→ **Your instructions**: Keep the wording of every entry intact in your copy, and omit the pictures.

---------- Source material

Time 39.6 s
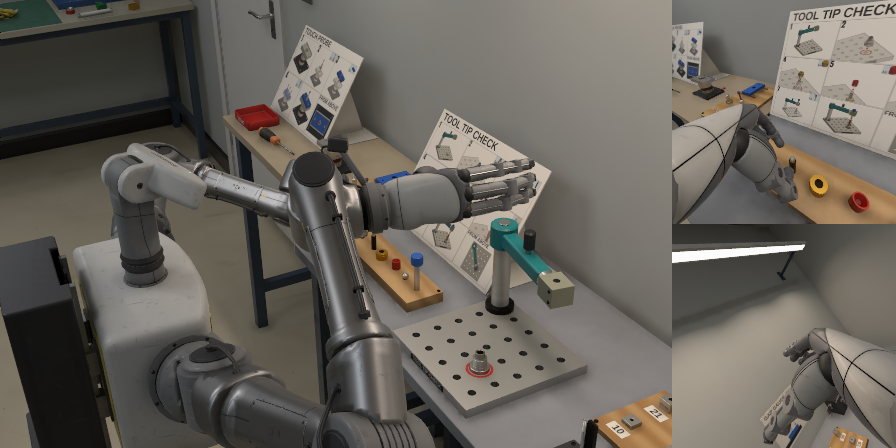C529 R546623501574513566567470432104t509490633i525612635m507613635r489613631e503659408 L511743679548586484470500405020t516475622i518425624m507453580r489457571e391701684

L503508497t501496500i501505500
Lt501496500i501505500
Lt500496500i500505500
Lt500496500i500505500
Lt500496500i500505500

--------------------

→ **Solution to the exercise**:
Time 39.6 s
C529 R546623501574513566567470432104t509490633i525612635m507613635r489613631e503659408 L511743679548586484470500405020t516475622i518425624m507453580r489457571e391701684

L503508497t501496500i501505500
Lt501496500i501505500
Lt500496500i500505500
Lt500496500i500505500
Lt500496500i500505500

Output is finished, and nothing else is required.